It was, his father told him, a different country in those days. Si had been found on the street and taken in by a childless couple and things generally went on from there. He perfected the orphan shtick, moving from comfortable home to comfortable home, taking what he wanted, traveling like a hobo across the country until he arrived in Los Angeles and there was nowhere farther to go. Stephen was in awe of his father.
They lived on the rim of the Pacific Ocean, which curled around half the globe, an unending potential for self-sufficiency in the face of hostile nature, and the more Si considered its vast wetness, the more he saw it was the solution, the way to make a man of his son—the sea!

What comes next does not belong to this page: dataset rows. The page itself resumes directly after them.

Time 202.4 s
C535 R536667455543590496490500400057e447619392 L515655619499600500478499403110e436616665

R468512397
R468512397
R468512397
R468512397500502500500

“You want me to go to sea?” said Stephen, stunned.
The ocean was a familiar quantity. You drove to the beach with your mother and father on holiday weekends and there it was, cold, wet, semidangerous. You unwrapped beach food and ate, and after a couple of hours of mandatory rest, during which your mother and sisters read a movie magazine and your father brooded silently on the horizon, his white legs sticking out of polka-dot navy blue shorts, you were permitted to splash around in the waves.
But his mother had a cousin in the maritime union, down in San Diego. This side of the family was the Cubans. The men wore gold signet rings and combed their hair back in oiled quiffs like Elvis; the women all wore shoes with unfeasibly high heels and showed off a red-lacquered big toe.
“But I want to go to college and study chemistry,” said Stephen.
“So who says you can’t do both?”
With a maritime union ticket in his wallet, from the age of seventeen he shipped out every summer, starting on the West Coast, making cruise ship runs to Hawaii and up to Alaska. In 1965, he crossed America for the first time, saw New York for the first time, went down to the union hall, to the open outcry.
The hiring boss shouted, “SS United States, seven cabin-class bellboys!” and he ran and slammed down his union card on the table.
“Who’s your rabbi?” the man with the wedge-shaped teeth said, picking up the card.
“How do you know him?”
“He’s my mother’s cousin.”
This was the first of his four-day hops to Europe, on the fastest cruise ship in the world—to Southampton, then Bremerhaven in Germany, down to Le Havre in France, looping back to Southampton and returning home. One year on another ship he got all the way to Italy. You could do three or four of these a summer and not have to borrow a cent to pay for your education.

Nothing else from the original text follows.